La boucherie Jeux

À la fin du XIXe siècle, Vichy attire un nombre croissant de visiteurs juifs, séduits à la fois par les promesses thérapeutiques de ses eaux thermales et par son offre de loisirs. Pourtant, en l’absence d’une communauté établie, la ville se trouve dépourvue de toute infrastructure permettant la pratique du culte. La situation évolue rapidement : en quelques années, un petit oratoire est aménagé au premier étage de l’ancien hôtel des Colonies, situé boulevard de l’Hôtel de Ville (actuel boulevard de Russie), où des offices sont célébrés durant toute la saison thermale. Parallèlement, plusieurs restaurants casher ouvrent leurs portes.

Au début de la guerre, Vichy compte au moins quatre restaurants et deux boucheries casher : la boucherie Kahn, au 22 rue Pasteur et la boucherie Jeux, au 27 rue de l’Hôtel des Postes. Cette dernière n’est pas une boucherie juive mais son propriétaire accepte de mettre à disposition de la communauté une pièce dédiée à la viande casher.
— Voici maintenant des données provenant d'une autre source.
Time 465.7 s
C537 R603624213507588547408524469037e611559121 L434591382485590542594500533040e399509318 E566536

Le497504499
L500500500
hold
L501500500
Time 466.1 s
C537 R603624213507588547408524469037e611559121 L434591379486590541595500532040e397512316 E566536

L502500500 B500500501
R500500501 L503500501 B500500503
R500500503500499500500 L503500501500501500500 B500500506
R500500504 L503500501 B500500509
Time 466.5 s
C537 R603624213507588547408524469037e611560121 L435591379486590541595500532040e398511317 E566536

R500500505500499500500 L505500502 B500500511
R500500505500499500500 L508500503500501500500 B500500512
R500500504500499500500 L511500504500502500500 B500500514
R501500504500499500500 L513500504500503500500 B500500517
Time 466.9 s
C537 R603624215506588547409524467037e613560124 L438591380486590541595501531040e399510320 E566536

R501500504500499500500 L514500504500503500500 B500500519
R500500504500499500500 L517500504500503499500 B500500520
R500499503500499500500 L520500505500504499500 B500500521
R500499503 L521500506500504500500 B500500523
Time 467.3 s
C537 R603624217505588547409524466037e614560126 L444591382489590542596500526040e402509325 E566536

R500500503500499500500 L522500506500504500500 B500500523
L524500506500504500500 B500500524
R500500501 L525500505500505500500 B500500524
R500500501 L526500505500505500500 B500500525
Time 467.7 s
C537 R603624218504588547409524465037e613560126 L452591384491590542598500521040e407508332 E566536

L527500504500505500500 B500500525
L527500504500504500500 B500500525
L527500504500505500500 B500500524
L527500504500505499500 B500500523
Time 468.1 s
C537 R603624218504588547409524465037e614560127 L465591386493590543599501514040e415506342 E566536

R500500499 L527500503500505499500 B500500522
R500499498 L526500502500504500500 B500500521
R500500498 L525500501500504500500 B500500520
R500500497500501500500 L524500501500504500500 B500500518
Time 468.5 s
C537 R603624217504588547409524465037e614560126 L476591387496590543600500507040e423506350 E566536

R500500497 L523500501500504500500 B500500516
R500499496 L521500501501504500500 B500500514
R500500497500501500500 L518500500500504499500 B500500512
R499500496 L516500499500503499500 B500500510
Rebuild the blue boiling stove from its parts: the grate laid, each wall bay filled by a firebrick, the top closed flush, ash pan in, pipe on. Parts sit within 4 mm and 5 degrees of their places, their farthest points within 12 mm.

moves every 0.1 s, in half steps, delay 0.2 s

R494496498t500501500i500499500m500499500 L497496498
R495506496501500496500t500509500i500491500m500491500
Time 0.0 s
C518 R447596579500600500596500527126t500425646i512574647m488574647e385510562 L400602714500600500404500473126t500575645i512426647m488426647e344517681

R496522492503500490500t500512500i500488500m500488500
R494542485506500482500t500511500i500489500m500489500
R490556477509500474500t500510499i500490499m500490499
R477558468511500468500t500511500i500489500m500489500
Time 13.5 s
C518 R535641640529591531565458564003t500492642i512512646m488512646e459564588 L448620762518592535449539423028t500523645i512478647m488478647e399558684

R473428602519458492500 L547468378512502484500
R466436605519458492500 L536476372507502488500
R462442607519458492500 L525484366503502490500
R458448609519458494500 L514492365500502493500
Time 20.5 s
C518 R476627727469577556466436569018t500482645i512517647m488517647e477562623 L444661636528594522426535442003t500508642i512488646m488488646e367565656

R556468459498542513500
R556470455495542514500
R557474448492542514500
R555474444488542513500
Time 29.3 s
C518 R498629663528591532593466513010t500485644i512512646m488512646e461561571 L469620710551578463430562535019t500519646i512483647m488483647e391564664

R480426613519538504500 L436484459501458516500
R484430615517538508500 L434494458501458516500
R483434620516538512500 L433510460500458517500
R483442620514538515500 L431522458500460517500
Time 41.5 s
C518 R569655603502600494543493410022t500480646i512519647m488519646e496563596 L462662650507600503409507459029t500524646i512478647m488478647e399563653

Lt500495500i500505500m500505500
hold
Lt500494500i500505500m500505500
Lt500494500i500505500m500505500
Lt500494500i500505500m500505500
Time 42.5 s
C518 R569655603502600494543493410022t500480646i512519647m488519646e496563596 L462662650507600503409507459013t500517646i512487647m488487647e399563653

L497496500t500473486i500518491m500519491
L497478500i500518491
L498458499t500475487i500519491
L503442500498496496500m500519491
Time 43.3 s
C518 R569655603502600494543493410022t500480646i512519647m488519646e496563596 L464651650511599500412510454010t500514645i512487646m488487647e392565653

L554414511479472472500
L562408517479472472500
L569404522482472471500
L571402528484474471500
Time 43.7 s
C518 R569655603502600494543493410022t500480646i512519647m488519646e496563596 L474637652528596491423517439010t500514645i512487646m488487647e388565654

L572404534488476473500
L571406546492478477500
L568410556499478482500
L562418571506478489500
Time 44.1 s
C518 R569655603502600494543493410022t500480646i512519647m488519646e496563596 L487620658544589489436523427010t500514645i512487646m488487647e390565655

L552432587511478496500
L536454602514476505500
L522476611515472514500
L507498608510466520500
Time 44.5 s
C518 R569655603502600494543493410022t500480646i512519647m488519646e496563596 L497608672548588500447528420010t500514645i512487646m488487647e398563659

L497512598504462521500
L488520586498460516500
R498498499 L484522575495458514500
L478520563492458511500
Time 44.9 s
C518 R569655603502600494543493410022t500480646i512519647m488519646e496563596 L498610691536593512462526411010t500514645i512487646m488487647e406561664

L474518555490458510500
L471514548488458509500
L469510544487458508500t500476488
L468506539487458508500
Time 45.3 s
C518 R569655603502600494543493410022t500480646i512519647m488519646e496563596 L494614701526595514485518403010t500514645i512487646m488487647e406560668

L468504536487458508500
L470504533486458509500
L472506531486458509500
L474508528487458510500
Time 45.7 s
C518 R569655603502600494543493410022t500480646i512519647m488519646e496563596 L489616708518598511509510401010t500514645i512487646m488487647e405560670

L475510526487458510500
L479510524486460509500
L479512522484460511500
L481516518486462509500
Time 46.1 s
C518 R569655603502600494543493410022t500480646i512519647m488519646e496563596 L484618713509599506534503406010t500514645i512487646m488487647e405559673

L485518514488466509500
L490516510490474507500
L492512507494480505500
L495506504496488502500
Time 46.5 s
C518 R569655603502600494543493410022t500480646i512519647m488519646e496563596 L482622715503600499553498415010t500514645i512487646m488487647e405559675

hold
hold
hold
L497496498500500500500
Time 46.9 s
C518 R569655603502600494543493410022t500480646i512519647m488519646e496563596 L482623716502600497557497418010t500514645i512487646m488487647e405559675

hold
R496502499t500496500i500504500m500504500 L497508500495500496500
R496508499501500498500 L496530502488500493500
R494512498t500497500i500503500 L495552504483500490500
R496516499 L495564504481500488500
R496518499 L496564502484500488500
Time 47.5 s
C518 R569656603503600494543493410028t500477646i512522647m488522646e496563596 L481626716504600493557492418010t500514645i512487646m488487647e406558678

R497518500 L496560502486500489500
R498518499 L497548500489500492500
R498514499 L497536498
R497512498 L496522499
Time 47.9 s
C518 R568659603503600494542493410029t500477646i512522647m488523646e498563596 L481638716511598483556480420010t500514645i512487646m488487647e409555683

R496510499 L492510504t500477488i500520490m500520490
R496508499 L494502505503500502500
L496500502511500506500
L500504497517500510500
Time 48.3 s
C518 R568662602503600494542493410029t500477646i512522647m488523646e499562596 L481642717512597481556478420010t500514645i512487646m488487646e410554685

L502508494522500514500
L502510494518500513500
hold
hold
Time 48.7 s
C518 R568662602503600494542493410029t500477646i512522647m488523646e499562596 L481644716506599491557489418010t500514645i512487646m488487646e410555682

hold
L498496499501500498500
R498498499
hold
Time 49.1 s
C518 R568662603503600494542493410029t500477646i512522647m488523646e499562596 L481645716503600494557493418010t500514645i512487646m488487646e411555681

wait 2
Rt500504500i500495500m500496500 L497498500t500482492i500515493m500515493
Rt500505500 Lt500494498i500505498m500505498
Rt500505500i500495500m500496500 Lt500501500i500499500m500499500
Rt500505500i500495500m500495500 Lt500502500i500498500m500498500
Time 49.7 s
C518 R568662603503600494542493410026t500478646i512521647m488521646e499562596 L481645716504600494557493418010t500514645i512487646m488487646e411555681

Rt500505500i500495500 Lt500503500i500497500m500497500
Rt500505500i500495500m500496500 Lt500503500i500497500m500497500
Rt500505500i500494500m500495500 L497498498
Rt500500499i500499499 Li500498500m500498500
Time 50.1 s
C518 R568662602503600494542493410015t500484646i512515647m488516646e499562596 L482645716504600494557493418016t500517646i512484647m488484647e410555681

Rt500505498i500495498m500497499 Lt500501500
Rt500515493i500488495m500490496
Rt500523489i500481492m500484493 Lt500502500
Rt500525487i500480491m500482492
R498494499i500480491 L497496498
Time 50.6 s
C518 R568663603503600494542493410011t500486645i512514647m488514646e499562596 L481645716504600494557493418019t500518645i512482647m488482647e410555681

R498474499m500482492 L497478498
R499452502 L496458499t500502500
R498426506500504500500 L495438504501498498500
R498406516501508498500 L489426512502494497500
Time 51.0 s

La viande y est vendue le samedi de 17h30 à 19h30 et les autres jours de 14h00 à 17h00. En janvier 1941, la boucherie Jeux abat huit gros bovins, cinq veaux et sept moutons. C’est Benjamin Holzmann, ministre officiant, qui assure le bon respect des règles de la cacherout (cf. point correspondant).

Face à l’épuisement progressif de ses ressources, la communauté juive impose deux taxes distinctes sur la viande. La première incombe aux clients, dont les achats sont majorés de 3 %. La seconde repose sur les fournisseurs et les bouchers qui pratiquent l’abattage rituel. Ces deux taxes s’avèrent, toutefois, moins lucratives qu’espéré. En 1941, afin de rendre la taxe d’abattage plus performante, la commission administrative propose de substituer au prélèvement forfaitaire appliqué à Vichy un mode de calcul proportionnel au nombre d’animaux abattus, à l’image de ce qui se fait dans d’autres communautés. Les directeurs des boucheries Jeux et Kahn sont consultés ; sans doute en vain. En effet, les montants afférents aux taxes sur la viande, tels qu’ils figurent dans les comptes communautaires des mois suivants, laissent penser que la réforme envisagée n’a jamais été mise en œuvre.

Sources :
Archives municipales de Vichy.
Archives du Mémorial de la Shoah. CMLV- Fonds de la communauté israélite de Vichy.
Antonin Mallat, Vichy à travers les âges, Vichy, Imprimerie centrale bourbonnaise, 1934.